Джулия сидела рядом, прислонившись к спинке своей коляски. Все окна были открыты, и с болот дул теплый ветер. Стелла притаилась на подоконнике возле сетки от насекомых и наблюдала за жизнью во дворе. Сегодня Джулия вела себя очень тихо, наслаждаясь легким бризом, шевелившим ее волосы. У каждого было свое собственное весеннее настроение. Диана чувствовала, как апрель постепенно переходил в май.
Хлопнула дверца машины, и кошка тотчас скрылась от чужих глаз. Рожденная в дикой природе, Стелла была крайне пуглива. Диана вытянула шею, но не смогла увидеть подъездную дорожку из окна. Смыв с рук обойный клей, она подошла к дверям.
— Боже мой, — сказала она, ощутив волнение от того, что увидела Алана, вылезавшего из автомобиля. Диана подумала о результатах анализов Джулии, гадая, приехал ли он затем, чтобы лично сообщить плохие новости. Но потом она заметила девочку-подростка и немного успокоилась. Он не стал бы привозить с собой еще кого-то, если бы ее опасения подтвердились. Руки Дианы дрожали, пока она вытирала их куском старой тряпки и смотрела, как они шли к ее мастерской.

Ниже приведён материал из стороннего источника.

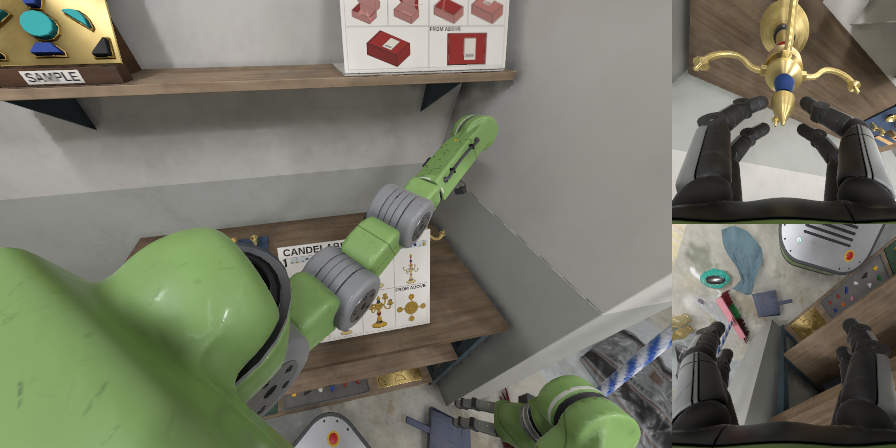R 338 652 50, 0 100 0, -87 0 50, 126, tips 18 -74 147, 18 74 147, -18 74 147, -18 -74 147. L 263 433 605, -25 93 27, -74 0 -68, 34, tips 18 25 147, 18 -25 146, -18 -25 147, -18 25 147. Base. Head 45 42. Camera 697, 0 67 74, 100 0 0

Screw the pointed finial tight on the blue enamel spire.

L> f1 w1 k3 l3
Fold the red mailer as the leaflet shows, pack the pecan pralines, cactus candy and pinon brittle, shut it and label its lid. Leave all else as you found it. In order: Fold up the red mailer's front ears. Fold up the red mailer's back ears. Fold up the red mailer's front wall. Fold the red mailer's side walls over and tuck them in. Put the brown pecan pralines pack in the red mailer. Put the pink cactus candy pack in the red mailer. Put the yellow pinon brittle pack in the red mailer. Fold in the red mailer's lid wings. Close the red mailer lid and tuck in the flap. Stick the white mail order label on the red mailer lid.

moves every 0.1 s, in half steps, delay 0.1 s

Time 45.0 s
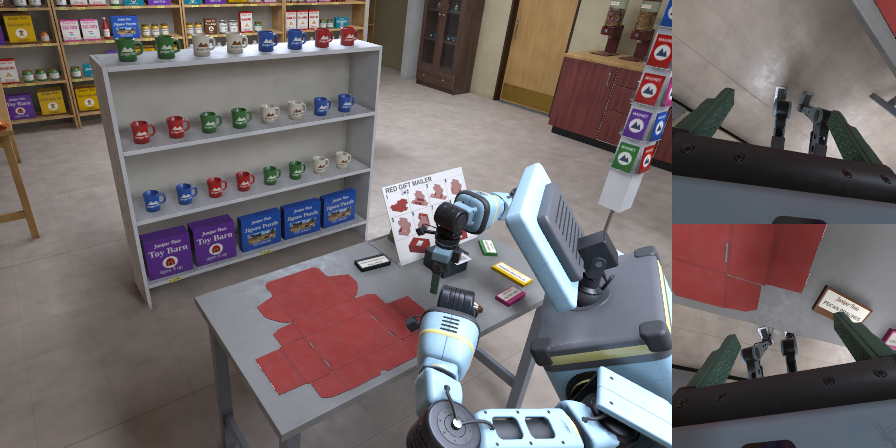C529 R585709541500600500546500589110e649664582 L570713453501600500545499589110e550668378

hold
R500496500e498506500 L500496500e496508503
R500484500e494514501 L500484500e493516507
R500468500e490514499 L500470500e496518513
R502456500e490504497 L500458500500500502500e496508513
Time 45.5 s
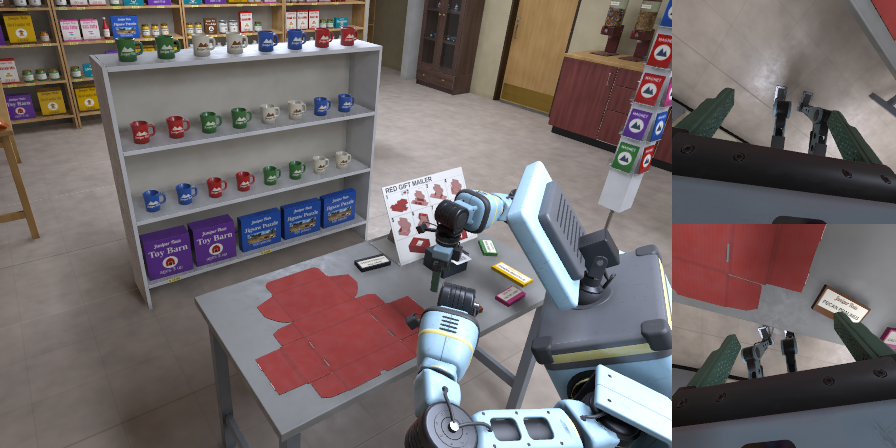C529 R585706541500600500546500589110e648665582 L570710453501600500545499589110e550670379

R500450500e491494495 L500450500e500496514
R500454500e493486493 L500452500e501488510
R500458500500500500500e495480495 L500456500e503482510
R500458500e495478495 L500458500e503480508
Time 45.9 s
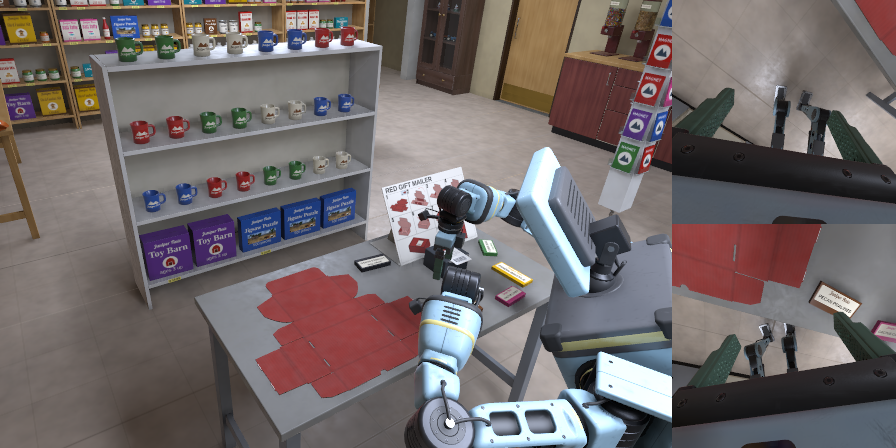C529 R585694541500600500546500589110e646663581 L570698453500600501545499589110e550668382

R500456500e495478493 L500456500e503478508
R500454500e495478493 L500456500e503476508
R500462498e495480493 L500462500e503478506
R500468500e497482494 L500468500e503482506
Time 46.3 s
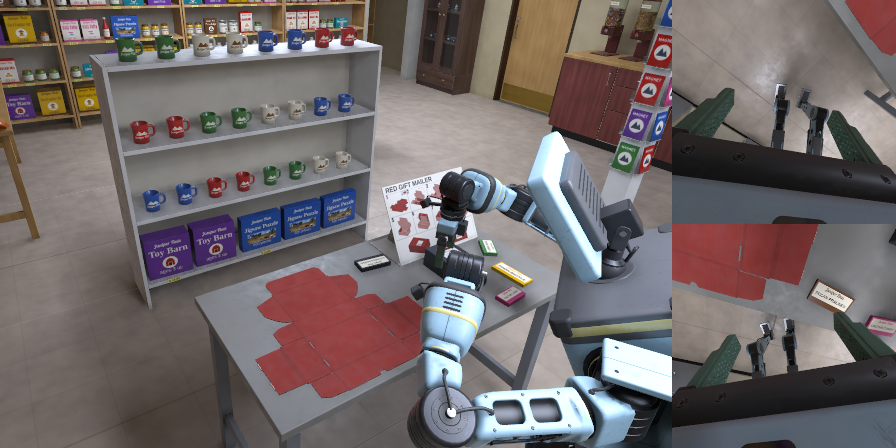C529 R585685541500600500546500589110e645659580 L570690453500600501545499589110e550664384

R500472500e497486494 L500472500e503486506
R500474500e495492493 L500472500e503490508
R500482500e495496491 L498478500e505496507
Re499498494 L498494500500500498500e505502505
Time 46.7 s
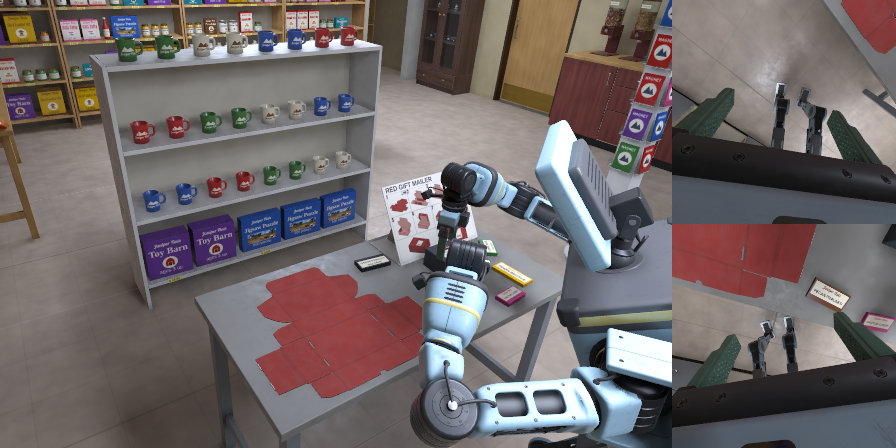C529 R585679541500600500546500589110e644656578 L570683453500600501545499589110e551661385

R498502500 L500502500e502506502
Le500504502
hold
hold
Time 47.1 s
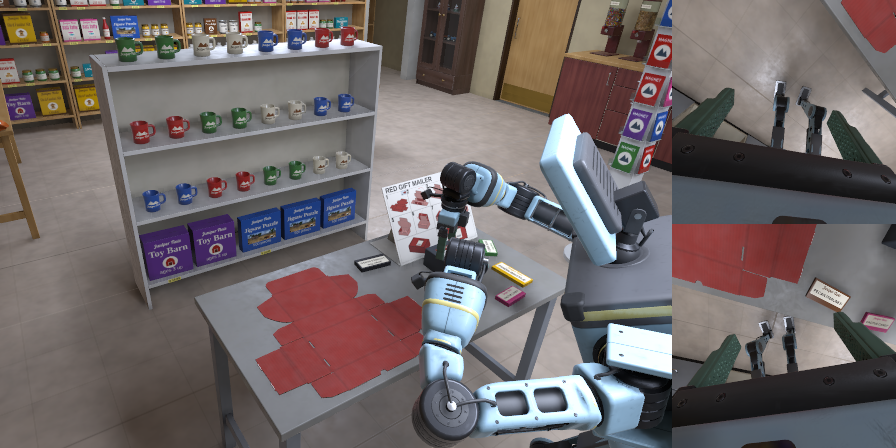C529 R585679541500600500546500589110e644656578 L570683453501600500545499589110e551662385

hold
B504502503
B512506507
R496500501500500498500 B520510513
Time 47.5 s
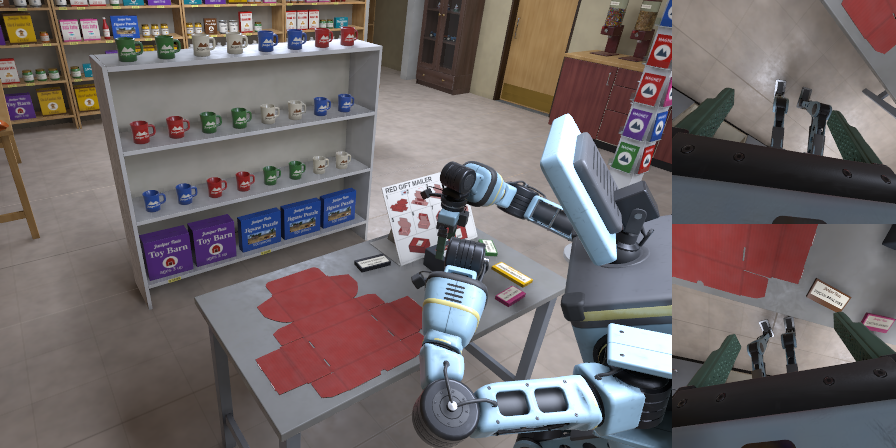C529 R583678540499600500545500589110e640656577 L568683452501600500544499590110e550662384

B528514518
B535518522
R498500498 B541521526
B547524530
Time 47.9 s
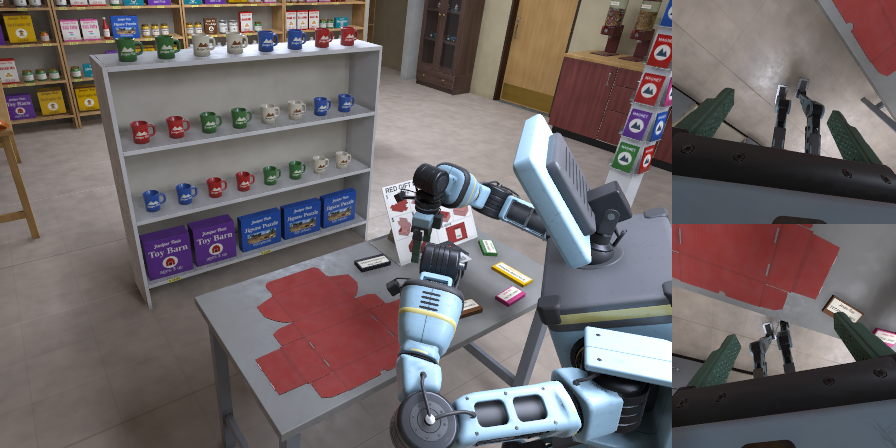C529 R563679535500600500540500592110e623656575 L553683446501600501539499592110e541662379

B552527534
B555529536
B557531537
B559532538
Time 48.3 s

Алан прикрыл глаза ладонью и огляделся. Болота купались в солнечном свете и сотнях оттенков зеленого. Шумели рогозы, и из их зарослей то и дело выглядывал красноплечий черный кассик. Вдали сверкал пролив Лонг-Айленд-Саунд. У Роббинсов был последний дом в Галл-Пойнте, в десяти кварталах и целой вселенной от жилища Эми.
— Ты знаешь этих людей? — спросила Эми, стоя подле него с ошарашенным выражением на лице.
— Да.
— Они же ведьмы, — сказала она. — Все дети это говорят.
— Какие дети?
— Из моего района.
— И что же они говорят?
— Что эти женщины насылают порчу и превращают детей в монстров и троллей. А потом держат их у себя в качестве пленников. — Эми в изумлении разглядывала дом. Типичное для этой местности опрятное здание с белыми кедровыми дранками, с течением времени сменившими свой цвет на серебристый. Синие ставни украшали резные морские коньки; белая оконная рама поблескивала на солнце. В наружных ящиках для растений были высажены бордовые и желтые фиалки.